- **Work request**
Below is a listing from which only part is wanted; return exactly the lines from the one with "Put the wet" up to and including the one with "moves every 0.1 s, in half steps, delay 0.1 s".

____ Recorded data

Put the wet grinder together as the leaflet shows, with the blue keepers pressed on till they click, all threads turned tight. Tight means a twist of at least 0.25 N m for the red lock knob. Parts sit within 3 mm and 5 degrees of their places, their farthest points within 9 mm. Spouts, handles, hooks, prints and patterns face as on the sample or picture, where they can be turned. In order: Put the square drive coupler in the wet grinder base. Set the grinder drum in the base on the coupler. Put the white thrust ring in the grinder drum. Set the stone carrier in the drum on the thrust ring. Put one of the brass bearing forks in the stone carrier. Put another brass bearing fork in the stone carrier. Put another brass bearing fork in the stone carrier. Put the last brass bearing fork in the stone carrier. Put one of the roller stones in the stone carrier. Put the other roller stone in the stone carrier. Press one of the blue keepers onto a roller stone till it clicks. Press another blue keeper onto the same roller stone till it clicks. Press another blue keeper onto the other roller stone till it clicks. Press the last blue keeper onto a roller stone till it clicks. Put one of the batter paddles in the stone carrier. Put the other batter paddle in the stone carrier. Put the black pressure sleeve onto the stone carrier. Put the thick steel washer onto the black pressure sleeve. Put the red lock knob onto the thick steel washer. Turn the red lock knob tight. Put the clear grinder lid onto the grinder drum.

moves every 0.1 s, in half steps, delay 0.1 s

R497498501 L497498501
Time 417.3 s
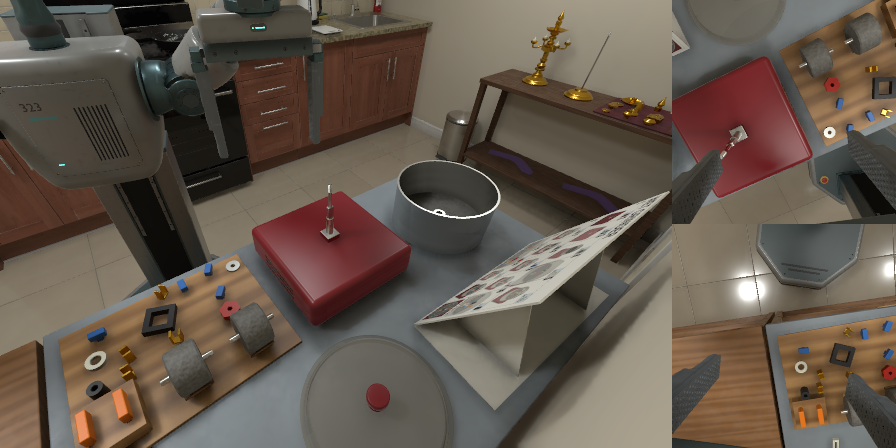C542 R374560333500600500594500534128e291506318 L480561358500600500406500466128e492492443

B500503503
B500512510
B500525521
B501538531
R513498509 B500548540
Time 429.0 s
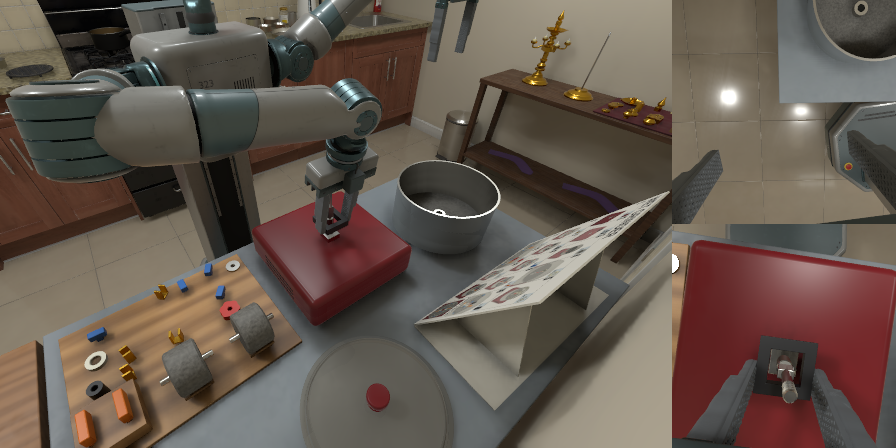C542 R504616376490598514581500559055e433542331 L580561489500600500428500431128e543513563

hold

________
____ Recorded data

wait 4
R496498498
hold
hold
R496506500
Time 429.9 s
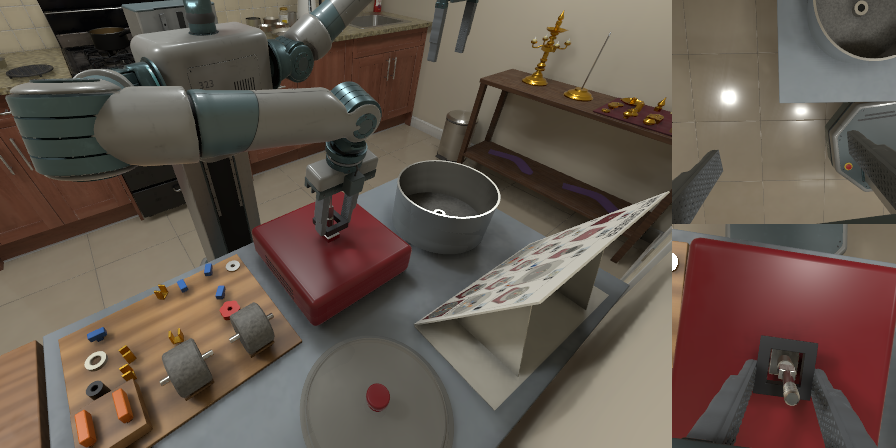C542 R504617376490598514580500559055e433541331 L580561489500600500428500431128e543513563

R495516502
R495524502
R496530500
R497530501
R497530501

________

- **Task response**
Put the wet grinder together as the leaflet shows, with the blue keepers pressed on till they click, all threads turned tight. Tight means a twist of at least 0.25 N m for the red lock knob. Parts sit within 3 mm and 5 degrees of their places, their farthest points within 9 mm. Spouts, handles, hooks, prints and patterns face as on the sample or picture, where they can be turned. In order: Put the square drive coupler in the wet grinder base. Set the grinder drum in the base on the coupler. Put the white thrust ring in the grinder drum. Set the stone carrier in the drum on the thrust ring. Put one of the brass bearing forks in the stone carrier. Put another brass bearing fork in the stone carrier. Put another brass bearing fork in the stone carrier. Put the last brass bearing fork in the stone carrier. Put one of the roller stones in the stone carrier. Put the other roller stone in the stone carrier. Press one of the blue keepers onto a roller stone till it clicks. Press another blue keeper onto the same roller stone till it clicks. Press another blue keeper onto the other roller stone till it clicks. Press the last blue keeper onto a roller stone till it clicks. Put one of the batter paddles in the stone carrier. Put the other batter paddle in the stone carrier. Put the black pressure sleeve onto the stone carrier. Put the thick steel washer onto the black pressure sleeve. Put the red lock knob onto the thick steel washer. Turn the red lock knob tight. Put the clear grinder lid onto the grinder drum.

moves every 0.1 s, in half steps, delay 0.1 s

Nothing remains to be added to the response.